[fieldbox="Vitus, white, solid"]
NAME: Vitus Wainwright
CLASSIFICATION: Innate witch
DESTINY: Flesh
APPEARANCE: Looks homeless. Normally wearing tattered blue jeans, a t-shirt promoting the local sports team, and worn boots. His backpack, largely held together by duct tape and amateur stitching and containing everything he owns, is rarely seen within arm's distance of him.
SKILLS/ABILITIES:
Police procedures (rusty), local knowledge, urban survival
SPECIAL:
Minor intangibility: every once in a while, he's just not there when something should connect with his body. No, he can't drive through walls or stand up to withering, automatic gunfire or anything -- it's more of a curiosity more than anything at this point.
DRAWBACKS:
Doomed: You don't get cool powers for free. Fate will not be kind to Vitus, and his death will occur sooner rather than later, and in all likelihood, violently, no matter what steps he takes to prevent it.
Destitute: Relies on charity to feed and clothe him. No permanent residence. Currently sleeping in a parking garage downtown.
FEARS: Falling out of God's favor, aversion to guns
DESIRES: Justice, law, spreading the word of the Lord
SYNOPSIS:
Lord, confuse the wicked, confound their words,
for I see violence and strife in the city.
Day and night they prowl about on its walls;
malice and abuse are within it.
Destructive forces are at work in the city;
threats and lies never leave its streets.
~Psalms 55:9-11
They call it "victim precipitated homicide" in the offical reports. The media and everyone else call it "suicide by cop." After all the interviews, inquiries, and internal investigations, what it came down to was this: Three years ago on December 28th, Patrolman Vitus Wainwright lawfully shot and killed Dylan Mesta, 17, during a traffic stop. The whole thing was caught on camera. It was his first day out of the academy.

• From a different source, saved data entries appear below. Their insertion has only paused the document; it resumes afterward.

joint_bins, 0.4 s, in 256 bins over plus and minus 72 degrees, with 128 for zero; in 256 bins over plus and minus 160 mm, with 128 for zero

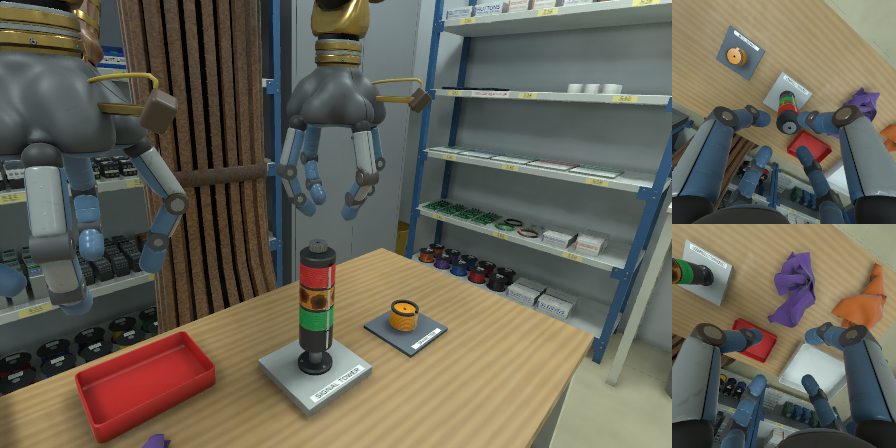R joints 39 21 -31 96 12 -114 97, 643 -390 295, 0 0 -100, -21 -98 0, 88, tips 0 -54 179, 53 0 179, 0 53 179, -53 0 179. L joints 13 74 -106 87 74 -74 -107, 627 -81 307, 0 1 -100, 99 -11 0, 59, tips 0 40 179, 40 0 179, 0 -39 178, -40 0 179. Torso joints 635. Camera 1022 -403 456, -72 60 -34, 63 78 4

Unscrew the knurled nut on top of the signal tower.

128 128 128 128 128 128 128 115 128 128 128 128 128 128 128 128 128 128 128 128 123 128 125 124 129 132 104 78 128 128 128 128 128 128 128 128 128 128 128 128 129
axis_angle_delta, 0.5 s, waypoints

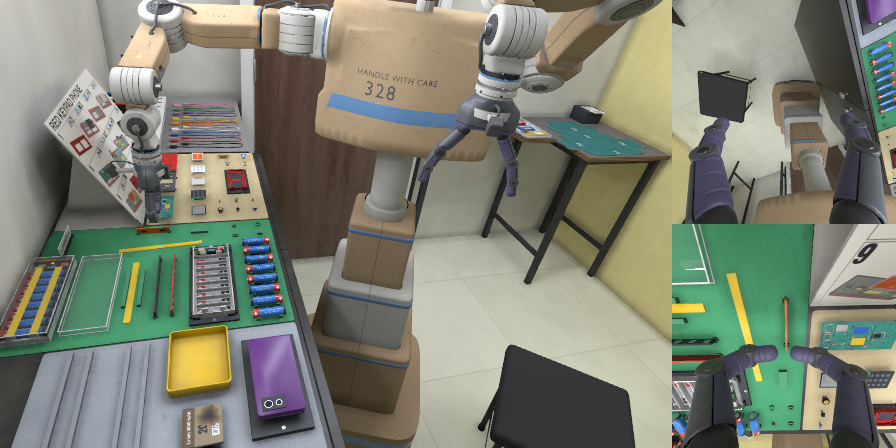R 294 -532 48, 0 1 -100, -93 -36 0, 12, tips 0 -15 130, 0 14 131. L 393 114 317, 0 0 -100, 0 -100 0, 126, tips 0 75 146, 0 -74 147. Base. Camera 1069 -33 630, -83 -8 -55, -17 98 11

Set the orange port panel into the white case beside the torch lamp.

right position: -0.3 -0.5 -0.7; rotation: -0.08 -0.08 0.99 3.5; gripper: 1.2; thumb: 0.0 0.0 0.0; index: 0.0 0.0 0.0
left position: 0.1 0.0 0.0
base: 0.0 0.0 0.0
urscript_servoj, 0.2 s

The video leaked in record time. Within an hour of the story breaking, the raw bodycam footage had been downloaded from the department's servers and spread around the world. There was no indictment, no protests, no riots, no angry pleas for justice -- even the kid's own mother, somewhat coldly, told reporters that it was only a matter of time. Though it was considered a tragedy, the community overwhelmingly supported him. Those who didn't believe his story at first needed only to watch the video, see his partner drop to the ground after the kid pulled the gun out, hear his panicked pleas for backup while he took cover behind the cruiser. It was a textbook example, an open and shut case. No one blamed him.

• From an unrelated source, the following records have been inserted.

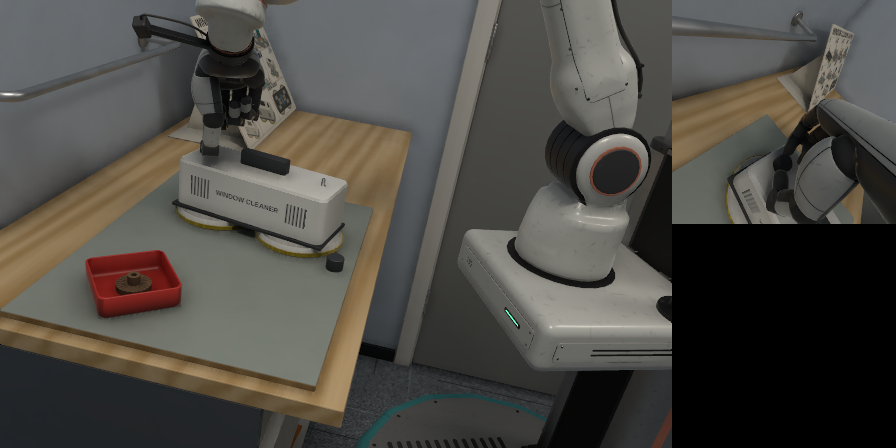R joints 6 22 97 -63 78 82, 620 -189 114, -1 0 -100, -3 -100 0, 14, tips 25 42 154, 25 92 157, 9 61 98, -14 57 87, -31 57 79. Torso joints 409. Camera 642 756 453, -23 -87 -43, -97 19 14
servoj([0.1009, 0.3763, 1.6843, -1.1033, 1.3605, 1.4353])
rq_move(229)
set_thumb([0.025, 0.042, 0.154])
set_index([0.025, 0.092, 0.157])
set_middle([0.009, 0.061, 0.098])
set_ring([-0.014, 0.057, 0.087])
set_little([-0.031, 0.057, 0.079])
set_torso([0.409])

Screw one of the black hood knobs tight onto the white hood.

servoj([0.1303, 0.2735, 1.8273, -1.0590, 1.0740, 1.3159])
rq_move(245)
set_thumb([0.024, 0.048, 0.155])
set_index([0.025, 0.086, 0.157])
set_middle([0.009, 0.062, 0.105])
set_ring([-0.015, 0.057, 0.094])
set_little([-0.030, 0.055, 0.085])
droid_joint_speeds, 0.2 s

Except Vitus himself. He'd had a strong sense of right and wrong ever since he could remember. It's why he took the police entrance exam at seventeen, why he found himself in church every Sunday, listening to sermons of injustice and evil in the world. More than anything, he wanted to be a force for good, but that just seemed naive now. Less than eight hours into his new job, and a kid was dead because of him, and for what reason? He could do better, and he didn't need a badge or gun to do it. The Lord was testing him.

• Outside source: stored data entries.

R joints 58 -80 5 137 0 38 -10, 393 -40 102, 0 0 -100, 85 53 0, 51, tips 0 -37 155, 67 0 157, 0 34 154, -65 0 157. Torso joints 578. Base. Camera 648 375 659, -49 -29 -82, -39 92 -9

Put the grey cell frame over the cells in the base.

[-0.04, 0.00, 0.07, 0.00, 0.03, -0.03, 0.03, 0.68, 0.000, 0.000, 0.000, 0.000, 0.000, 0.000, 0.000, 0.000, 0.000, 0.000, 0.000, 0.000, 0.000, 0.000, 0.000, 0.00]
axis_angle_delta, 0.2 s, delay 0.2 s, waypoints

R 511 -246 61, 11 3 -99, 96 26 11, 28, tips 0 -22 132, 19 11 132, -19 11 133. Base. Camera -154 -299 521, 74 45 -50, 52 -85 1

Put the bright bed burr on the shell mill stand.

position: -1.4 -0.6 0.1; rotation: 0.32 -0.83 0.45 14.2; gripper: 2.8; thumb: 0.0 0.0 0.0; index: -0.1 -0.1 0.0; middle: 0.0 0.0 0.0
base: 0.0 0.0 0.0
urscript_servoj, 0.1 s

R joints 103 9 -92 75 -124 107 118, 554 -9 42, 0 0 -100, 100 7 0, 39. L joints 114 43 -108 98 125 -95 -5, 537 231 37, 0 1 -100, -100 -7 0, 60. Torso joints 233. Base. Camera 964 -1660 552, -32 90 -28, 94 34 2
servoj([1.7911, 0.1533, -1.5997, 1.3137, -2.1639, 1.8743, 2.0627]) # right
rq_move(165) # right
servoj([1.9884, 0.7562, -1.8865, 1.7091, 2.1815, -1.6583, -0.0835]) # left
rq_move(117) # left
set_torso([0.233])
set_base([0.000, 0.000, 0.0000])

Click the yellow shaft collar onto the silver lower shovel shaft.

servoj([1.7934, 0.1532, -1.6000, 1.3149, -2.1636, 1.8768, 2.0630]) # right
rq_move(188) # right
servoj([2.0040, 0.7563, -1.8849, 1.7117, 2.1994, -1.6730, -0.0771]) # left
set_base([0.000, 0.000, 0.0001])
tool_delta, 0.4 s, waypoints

That explained the weird things happening to him lately. Like how he'd been hit in the gunfight, felt the bullet miss his vest and pierce his side. When the ambulance arrived, however, he was unscathed. They attributed it to nerves, saying traumatic events can alter a person's perception of pain or some shit. He didn't buy it. Someone was watching over him. God had a plan for him, and he wasn't about to ignore the call.
He never showed up for his second day after the investigation was over and his mandatory suspension lifted. Everyone said he'd cracked from the pressure, poor guy. With his saved-up pay from his time in the academy, he abandoned his apartment and just drove, waiting for some sort of sign to tell him where to go and what to do. It never came. When Vitus ran out of money, he sold his car. When that money dried up, he found himself living on the street. He still hasn't found his purpose in the two years since, but surely the good Lord hasn't forgotten about him.